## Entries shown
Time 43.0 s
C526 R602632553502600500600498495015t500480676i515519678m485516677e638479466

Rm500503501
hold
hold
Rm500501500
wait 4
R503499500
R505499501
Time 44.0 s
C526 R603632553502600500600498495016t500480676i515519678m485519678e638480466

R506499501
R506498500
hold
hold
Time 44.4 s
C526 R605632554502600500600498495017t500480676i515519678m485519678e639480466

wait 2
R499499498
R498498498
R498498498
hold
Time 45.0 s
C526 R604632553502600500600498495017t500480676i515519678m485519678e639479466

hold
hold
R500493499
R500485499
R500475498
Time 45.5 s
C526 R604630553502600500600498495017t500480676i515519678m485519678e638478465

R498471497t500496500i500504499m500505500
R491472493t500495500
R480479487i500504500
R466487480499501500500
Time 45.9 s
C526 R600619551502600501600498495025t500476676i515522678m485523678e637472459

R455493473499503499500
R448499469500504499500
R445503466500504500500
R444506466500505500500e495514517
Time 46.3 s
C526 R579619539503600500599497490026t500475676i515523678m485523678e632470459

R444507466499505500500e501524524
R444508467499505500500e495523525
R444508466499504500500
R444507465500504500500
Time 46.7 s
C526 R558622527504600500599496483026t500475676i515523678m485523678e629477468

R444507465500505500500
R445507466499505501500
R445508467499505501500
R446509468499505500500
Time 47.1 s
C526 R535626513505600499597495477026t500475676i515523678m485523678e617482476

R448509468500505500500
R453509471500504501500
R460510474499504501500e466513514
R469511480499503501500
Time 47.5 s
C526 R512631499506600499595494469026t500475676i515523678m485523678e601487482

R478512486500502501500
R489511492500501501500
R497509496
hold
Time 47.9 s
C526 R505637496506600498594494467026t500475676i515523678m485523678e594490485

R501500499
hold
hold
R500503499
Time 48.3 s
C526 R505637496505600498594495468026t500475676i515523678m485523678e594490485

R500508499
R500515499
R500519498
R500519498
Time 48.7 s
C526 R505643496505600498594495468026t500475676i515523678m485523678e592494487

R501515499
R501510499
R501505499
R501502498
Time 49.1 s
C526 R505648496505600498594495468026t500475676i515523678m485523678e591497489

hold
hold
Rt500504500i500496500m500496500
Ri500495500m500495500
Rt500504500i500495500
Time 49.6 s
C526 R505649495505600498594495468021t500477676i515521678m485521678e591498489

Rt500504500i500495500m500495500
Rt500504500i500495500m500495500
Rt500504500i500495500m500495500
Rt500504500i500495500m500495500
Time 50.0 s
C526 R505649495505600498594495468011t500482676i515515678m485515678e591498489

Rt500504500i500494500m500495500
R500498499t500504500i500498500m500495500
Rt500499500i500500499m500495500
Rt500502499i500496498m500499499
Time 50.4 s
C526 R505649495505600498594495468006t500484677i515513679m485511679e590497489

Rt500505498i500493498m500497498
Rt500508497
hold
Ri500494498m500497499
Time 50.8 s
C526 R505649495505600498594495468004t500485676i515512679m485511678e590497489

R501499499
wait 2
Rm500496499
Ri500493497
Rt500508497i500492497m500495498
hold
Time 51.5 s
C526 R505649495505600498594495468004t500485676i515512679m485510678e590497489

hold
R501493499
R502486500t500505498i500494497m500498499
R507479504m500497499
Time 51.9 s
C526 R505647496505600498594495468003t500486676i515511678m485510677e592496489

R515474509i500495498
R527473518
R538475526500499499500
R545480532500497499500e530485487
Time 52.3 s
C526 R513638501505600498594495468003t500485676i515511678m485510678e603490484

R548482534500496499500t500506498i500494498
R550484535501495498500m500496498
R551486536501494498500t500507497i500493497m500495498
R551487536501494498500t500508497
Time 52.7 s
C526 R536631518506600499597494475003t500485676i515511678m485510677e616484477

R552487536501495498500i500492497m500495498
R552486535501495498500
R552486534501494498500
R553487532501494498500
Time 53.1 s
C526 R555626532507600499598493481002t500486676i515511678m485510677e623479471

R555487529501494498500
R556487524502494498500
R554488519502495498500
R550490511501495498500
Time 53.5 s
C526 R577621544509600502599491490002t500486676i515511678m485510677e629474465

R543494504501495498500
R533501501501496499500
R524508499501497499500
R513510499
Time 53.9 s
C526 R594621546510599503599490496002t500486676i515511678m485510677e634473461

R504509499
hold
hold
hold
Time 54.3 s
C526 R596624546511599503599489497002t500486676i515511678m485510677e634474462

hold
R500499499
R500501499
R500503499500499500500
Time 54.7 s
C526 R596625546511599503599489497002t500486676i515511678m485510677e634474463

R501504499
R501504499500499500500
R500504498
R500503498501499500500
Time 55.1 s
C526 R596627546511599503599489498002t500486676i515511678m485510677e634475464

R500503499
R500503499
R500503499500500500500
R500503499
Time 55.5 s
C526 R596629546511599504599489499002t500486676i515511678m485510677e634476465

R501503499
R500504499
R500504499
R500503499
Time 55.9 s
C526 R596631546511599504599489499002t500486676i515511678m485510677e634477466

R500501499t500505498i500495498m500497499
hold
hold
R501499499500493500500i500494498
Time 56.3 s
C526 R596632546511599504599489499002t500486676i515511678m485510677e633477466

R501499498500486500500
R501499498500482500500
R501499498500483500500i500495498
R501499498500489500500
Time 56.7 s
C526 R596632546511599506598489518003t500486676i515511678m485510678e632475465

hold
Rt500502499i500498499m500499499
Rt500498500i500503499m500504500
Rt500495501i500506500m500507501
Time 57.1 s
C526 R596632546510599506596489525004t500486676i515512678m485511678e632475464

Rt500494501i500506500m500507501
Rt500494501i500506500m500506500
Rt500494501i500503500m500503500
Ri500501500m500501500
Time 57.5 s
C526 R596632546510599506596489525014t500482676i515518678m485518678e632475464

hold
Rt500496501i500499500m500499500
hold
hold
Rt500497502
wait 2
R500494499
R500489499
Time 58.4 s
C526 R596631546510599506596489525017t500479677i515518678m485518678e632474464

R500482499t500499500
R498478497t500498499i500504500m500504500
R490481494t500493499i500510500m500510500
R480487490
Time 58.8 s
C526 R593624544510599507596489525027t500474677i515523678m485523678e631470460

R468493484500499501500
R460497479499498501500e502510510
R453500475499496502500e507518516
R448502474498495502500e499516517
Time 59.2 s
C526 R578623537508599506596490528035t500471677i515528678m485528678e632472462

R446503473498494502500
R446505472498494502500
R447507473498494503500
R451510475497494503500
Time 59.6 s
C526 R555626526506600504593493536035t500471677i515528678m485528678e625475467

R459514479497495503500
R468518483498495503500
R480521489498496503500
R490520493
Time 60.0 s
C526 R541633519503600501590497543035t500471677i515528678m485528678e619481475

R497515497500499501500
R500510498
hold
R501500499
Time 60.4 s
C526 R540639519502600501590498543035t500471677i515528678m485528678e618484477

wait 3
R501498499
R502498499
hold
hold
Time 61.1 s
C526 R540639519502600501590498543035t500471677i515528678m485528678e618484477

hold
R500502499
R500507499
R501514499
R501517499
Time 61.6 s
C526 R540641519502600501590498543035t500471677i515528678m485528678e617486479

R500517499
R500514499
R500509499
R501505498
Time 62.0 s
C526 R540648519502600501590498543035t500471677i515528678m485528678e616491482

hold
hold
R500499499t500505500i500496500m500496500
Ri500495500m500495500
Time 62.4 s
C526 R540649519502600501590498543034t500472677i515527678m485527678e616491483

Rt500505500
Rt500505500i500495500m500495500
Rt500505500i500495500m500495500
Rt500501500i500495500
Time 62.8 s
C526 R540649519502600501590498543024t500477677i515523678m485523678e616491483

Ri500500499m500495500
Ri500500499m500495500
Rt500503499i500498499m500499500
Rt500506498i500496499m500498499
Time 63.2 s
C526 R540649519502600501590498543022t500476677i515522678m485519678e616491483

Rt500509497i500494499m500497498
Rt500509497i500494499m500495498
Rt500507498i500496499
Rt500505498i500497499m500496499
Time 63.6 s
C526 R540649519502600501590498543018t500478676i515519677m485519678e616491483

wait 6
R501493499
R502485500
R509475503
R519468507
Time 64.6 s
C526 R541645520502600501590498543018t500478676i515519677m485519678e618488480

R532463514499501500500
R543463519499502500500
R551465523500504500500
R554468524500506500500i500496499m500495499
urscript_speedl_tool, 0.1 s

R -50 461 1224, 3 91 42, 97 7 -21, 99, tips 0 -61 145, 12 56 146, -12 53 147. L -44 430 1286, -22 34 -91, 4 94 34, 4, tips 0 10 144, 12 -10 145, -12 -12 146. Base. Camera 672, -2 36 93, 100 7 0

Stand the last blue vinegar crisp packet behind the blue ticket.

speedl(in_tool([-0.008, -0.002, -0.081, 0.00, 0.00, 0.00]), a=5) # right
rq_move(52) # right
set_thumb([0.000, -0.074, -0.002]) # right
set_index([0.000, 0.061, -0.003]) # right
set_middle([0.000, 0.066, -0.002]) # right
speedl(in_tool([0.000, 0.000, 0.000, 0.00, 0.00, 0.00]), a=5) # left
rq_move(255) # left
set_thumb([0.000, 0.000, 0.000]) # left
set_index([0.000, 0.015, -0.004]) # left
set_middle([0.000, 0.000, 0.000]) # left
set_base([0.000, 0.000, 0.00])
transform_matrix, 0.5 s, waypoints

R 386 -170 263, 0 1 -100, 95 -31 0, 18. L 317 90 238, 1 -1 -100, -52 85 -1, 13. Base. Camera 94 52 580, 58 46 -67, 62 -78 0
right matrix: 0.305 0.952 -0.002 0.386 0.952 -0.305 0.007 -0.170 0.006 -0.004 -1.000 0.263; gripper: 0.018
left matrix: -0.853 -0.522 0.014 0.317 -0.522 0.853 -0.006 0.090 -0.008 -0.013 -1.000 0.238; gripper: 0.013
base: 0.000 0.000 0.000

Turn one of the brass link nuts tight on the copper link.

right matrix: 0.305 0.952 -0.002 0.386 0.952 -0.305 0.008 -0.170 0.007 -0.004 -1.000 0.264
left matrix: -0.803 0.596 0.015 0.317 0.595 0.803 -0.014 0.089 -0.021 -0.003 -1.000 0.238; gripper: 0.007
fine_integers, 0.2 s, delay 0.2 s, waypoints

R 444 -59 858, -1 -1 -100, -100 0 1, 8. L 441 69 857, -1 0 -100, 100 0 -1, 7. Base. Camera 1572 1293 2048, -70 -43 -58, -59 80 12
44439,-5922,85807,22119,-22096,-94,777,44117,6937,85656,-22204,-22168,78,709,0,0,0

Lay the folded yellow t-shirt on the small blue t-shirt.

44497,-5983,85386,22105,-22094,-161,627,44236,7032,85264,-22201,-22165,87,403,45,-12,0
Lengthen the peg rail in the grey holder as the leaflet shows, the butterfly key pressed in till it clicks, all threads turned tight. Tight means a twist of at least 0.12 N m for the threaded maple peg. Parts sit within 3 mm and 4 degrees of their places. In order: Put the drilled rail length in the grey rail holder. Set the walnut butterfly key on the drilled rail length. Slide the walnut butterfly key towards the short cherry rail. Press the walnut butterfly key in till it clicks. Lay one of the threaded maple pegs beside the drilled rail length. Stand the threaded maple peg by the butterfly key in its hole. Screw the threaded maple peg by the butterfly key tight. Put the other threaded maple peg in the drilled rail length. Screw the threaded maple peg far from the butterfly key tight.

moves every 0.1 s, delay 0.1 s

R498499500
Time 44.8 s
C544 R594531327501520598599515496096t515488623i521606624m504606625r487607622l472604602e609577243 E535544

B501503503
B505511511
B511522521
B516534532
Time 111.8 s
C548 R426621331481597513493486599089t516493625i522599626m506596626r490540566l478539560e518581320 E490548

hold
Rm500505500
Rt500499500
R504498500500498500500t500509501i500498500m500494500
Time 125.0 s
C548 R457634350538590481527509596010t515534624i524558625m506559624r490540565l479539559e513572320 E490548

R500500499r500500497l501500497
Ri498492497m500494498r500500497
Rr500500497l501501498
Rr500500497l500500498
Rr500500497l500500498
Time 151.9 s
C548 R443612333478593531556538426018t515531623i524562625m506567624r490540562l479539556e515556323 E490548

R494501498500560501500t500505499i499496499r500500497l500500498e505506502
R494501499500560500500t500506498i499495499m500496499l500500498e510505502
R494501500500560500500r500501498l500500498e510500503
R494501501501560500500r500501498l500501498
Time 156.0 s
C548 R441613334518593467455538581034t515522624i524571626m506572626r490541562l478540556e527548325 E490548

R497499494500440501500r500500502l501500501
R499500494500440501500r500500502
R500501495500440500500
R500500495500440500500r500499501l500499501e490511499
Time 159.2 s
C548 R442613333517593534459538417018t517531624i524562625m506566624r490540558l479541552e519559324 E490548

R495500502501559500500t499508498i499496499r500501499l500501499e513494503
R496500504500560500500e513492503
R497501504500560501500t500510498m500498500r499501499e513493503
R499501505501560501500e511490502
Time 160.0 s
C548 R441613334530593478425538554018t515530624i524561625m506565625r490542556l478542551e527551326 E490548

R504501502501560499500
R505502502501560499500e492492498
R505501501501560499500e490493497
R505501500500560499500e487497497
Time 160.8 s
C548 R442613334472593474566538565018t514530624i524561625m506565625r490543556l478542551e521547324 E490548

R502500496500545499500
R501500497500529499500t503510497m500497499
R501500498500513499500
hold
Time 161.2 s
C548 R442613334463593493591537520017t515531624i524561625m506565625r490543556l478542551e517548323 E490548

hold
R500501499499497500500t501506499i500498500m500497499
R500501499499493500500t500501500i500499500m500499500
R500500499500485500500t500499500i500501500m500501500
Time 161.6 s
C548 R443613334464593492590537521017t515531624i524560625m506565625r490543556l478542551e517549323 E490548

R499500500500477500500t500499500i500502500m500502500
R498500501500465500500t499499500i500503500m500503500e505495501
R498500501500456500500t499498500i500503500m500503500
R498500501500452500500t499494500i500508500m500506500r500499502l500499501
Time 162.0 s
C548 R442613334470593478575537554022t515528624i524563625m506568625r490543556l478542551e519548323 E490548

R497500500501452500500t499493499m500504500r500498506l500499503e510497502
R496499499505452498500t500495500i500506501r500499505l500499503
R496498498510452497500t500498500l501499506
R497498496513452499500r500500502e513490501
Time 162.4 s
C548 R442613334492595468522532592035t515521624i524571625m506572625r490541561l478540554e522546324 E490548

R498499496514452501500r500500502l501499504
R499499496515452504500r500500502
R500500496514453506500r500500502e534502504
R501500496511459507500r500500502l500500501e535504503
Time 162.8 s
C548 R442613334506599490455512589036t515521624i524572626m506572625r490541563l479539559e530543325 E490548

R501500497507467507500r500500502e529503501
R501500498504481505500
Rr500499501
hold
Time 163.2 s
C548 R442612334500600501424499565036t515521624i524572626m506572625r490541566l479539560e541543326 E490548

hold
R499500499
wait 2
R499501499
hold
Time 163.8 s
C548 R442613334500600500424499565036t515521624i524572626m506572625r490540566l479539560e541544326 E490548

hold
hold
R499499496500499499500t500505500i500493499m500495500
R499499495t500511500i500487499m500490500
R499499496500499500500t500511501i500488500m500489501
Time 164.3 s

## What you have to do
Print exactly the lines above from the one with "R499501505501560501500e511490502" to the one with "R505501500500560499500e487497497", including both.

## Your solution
R499501505501560501500e511490502
Time 160.0 s
C548 R441613334530593478425538554018t515530624i524561625m506565625r490542556l478542551e527551326 E490548

R504501502501560499500
R505502502501560499500e492492498
R505501501501560499500e490493497
R505501500500560499500e487497497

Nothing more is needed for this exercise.